Nell'agosto 2010, dopo la nascita del gruppo Futuro e Libertà e la crescita del dissenso nei confronti della linea di Berlusconi nel PdL, Gianfranco Fini è al centro di un'aspra campagna di stampa, capeggiata proprio dai quotidiani "Il Giornale", "Libero" e dal settimanale "Panorama". Oggetto della campagna è un alloggio di 45 m² a Monte Carlo lasciato in eredità dalla contessa Anna Maria Colleoni ad Alleanza Nazionale nel 1999. Tale alloggio, venduto dal partito nel 2008 ad una società off shore dell'isola Santa Lucia, per la cifra di euro 300.000, risultava affittato con regolare contratto all'imprenditore immobiliare Giancarlo Tulliani, fratello minore della compagna del Presidente Fini. Il 30 luglio viene presentata una denuncia da Storace e la Procura di Roma apre un fascicolo sulla vicenda, quale atto dovuto: l'indagine è contro ignoti. Il 26 ottobre 2010 la Procura di Roma annuncia che non risulta esserci nessuna frode nell'affare, e chiede l'archiviazione delle indagini su Gianfranco Fini. Il 27 gennaio 2011 il ministro degli Esteri Franco Frattini, rispondendo ad un'interrogazione parlamentare, si pronuncia in Senato in merito ad alcuni documenti arrivati alla Farnesina dall'isola caraibica di Santa Lucia dicendo che «il primo ministro di Santa Lucia gli avrebbe certificato l'autenticità del documento» che testimonierebbe come Giancarlo Tulliani sarebbe il proprietario di una società che deterrebbe il bene, ma forti dubbi sono emersi successivamente sull'autenticità di questo documento caraibico, anche in relazione al particolare attivismo intorno a tutta la vicenda del faccendiere Valter Lavitola, legato proprio a Silvio Berlusconi. In seguito la Procura dichiarerà che il contenuto della carta proveniente da Santa Lucia appare del tutto irrilevante ai fini delle indagini, confermando quindi la richiesta di archiviazione. La richiesta fu accolta dal presidente dei Gip del Tribunale di Roma che ne dispose l'archiviazione.
Soprassediamo dal citare gli articoli che "Il Giornale" dedicato ad Ilda Boccassini perché questo post diventerebbe un romanzo.
A questo punto mi sorge qualche dubbio.
E' applicabile in questi casi il diritto d'informazione?
La possiamo definire informazione? 

domenica 11 agosto 2013

Un paese senza speranze

E' da qualche mese che non scrivo più su questo blog. Ho sempre pensato che per riflettere bisogna stare in silenzio.
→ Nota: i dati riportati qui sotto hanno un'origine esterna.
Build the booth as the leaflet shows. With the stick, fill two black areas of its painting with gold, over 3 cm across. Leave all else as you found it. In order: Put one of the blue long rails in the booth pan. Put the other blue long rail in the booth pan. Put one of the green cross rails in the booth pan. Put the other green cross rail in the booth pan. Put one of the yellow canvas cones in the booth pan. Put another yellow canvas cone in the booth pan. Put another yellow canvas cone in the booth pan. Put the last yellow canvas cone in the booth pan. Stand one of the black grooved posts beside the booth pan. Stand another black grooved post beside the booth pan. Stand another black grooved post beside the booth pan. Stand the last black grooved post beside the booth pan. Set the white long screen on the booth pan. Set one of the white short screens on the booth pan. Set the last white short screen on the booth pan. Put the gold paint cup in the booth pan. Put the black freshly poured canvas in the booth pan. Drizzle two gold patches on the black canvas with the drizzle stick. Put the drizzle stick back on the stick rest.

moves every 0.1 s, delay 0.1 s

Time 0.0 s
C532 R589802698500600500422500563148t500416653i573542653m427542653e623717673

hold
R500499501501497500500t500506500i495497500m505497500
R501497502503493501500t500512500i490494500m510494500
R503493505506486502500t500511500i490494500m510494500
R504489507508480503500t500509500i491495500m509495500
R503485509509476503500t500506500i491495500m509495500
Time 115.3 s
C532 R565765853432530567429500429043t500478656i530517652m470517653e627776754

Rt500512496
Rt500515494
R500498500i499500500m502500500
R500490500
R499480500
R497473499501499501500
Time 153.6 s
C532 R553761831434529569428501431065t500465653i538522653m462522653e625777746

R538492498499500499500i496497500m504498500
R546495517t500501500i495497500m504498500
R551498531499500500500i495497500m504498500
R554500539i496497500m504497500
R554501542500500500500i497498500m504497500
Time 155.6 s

Per questo, oltre ad essere impegnato con il lavoro (molto più fortunato di tanti miei connazionali), non avendo molto da dire, ho riflettuto ed ho osservato quello che accadeva in questo paese.
La nascita del governo "schifezza" (nel senso che, a mio modestissimo avviso, un governo con Gasparri, Biancofiore, Gelmini, Brunetta e, per l'appunto, Schif...ani, senza nominare Lui, non può che essere un governo Schif...ezza), anche se unico possibile in quel momento, sempre grazie al voto di noi Italioti (idioti!) (senza dimenticare il sistema elettorale affetto da strabismo non certo di Venere), è stato indispensabile per consentire a questo paese di "sbarcare il lunario" ed evitare una pericolosissima deriva di ingovernabilità.
Tra l'altro, senza tornare a quella fase politica "drammatica", già ampiamente trattata su questo blog nei post precedenti, le scelte del PD nella gestione della fase post-voto fino all'elezione del Presidente della Repubblica, hanno consegnato il partito di maggioranza parlamentare, assoluta alla Camera e relativa al Senato, ad avere un ruolo di forte debolezza politica, da comprimario in questo governo, nonostante i numeri. Una debolezza politica che viene da lontano e che è necessario, quanto prima, superare con un passaggio definitivo: un Congresso "ricostituente" (veramente ce ne vorrebbe uno costituente, non lo ha mai celebrato).
Berlusconi ed i suoi hanno sfruttato questa debolezza politica per incunearsi nel campo avversario e divaricare le varie anime del PD sia sulla formazione del governo sia sulle politiche del governo. La battaglia per l'IMU sulla prima casa, che ha un valore puramente simbolico, è un formidabile spot elettorale per il centrodestra. Infatti, comunque vada sarà un loro successo politico. Se si abolisce "tout court" l'IMU sulla prima casa sarà un successo di Berlusconi (che avrà mantenuto la promessa elettorale). Se non si abolisce l'IMU sulla prima casa sarà stato per volontà del Partito Democratico e, quindi, un cavallo di battaglia elettorale ulteriore per il centrodestra. Vorrei ricordare che stiamo parlando di una partita da circa 4,5 miliardi di euro con un costo medio, per immobile, di circa 75 euro. Ripeto la cifra: 75 euro.
Il punto, però, è che l'IMU colpisce anche le seconde e terze case. Qui si gioca sull'equivoco quando si parla di abolizione dell'IMU. Ascoltando le persone, queste sono convinte che la proposta di abolizione riguardi l'IMU in generale. Per disinnescare il problema, se si vuole usare la furbizia, bisogna abolire l'IMU sulla prima casa, lasciandola solo sugli immobili di pregio. Non si faccia, invece, l'errore di legarla al reddito. L'evasione fiscale la renderebbe ulteriormente ingiusta. Quando gli italiani si ritroveranno l'IMU sulla seconda casa, forse anche più alta del passato, onde garantire lo stesso gettito complessivo, se me accorgeranno. Certo il centrodestra per coprire l'ammanco propone di aumentare le sigarette e/o gli alcolici o, sempre proposta del Pdl, le merendine o, ancora, la sigaretta elettronica (ho nostalgia sincera dei governi Democristiani, lo dico sul serio). Non propongono mica di tagliare la spesa pubblica? Questo perché il disavanzo pubblico italiano (e di conseguenza il debito pubblico italiano) sono aumentati in maniera formidabile negli anni dell'ultimo dis-governo Berlusconi. 
Si veda il grafico estratto dal programma economico (interessantissimo!!) di Fare per Fermare il declino (http://www.fermareildeclino.it/sites/default/files/users/fabio.lazzari/punto02programmacompleto.pdf)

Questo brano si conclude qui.